To aggravate matters, after hours of begging, pleading, swearing and sweating, you’re told you’re only dilated about one centimeter. Nine more to go, sweet cheeks, but hold in there. You’ve never felt more desire to punch someone more than in this moment. Wait, did I say punch? I meant to say rip the beating heart out of the chest of an unsuspecting, innocent human being. You croak out, “Honey, could you come here a minute?”

Stage 3: BARGAINING. You start questioning the integrity of the measurements. They’re subjective, even lazy. They’ve gotta be. C’mon! How can two fingers put together know that you are barely one centimeter dilated? You demand a re-count. Those fingers are huge! They’ve gotta be five or six centimeter, at least. Get a damned protractor up there. A tape measure, something. The ripening pain in your abdomen makes you think that a fallopian tube just exploded. “I know I said I didn’t want drugs until the last possible minute. But yeah, I want ‘em. Gimme.”

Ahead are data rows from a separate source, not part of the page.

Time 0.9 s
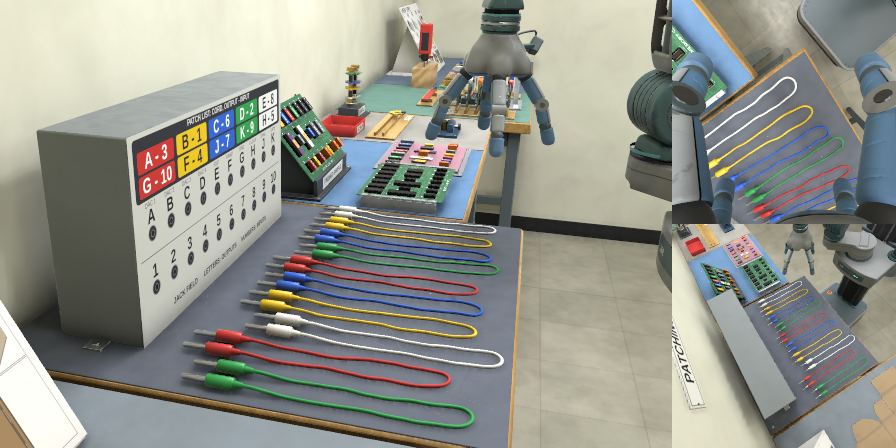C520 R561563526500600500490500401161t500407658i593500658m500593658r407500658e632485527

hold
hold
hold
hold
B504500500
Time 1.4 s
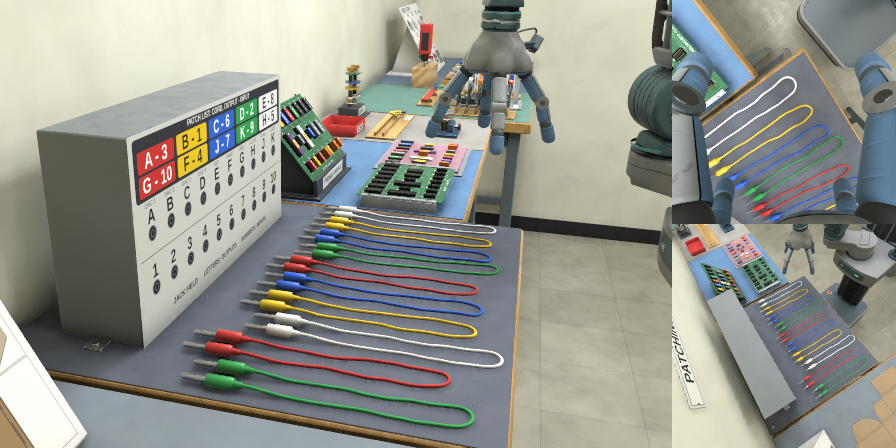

Hopefully you are in better luck, unlike me. My midwife, she said I should wait until at least four centimeters. “WHAT DO YOU MEAN I CAN’T HAVE DRUGS YET?”

Demand a recount.

Stage 4: DEPRESSION. You’re not progressing as your delusional self thought it would happen. The pain keeps increasing, as if someone is reaching inside your abdomen through your vagina, trying to detach your uterus with rusty, jailhouse-sharpened spoons. Repeatedly. Every four minutes.

By now, you feel there’s nothing you can do, other than… wait. Squeezing your eyes might help. Those massages, that breathing pattern, those pressure points, are your onlyhelp.

Sigh.

SCREEEEEAAAAAM.

Sigh.

Stage 5: ACCEPTANCE. You realize you’ve managed to make it for close to 12 hours under all that shitting-fallopian-explosion-uterus-extraction pain. You don’t know if your body has given up or gone numb.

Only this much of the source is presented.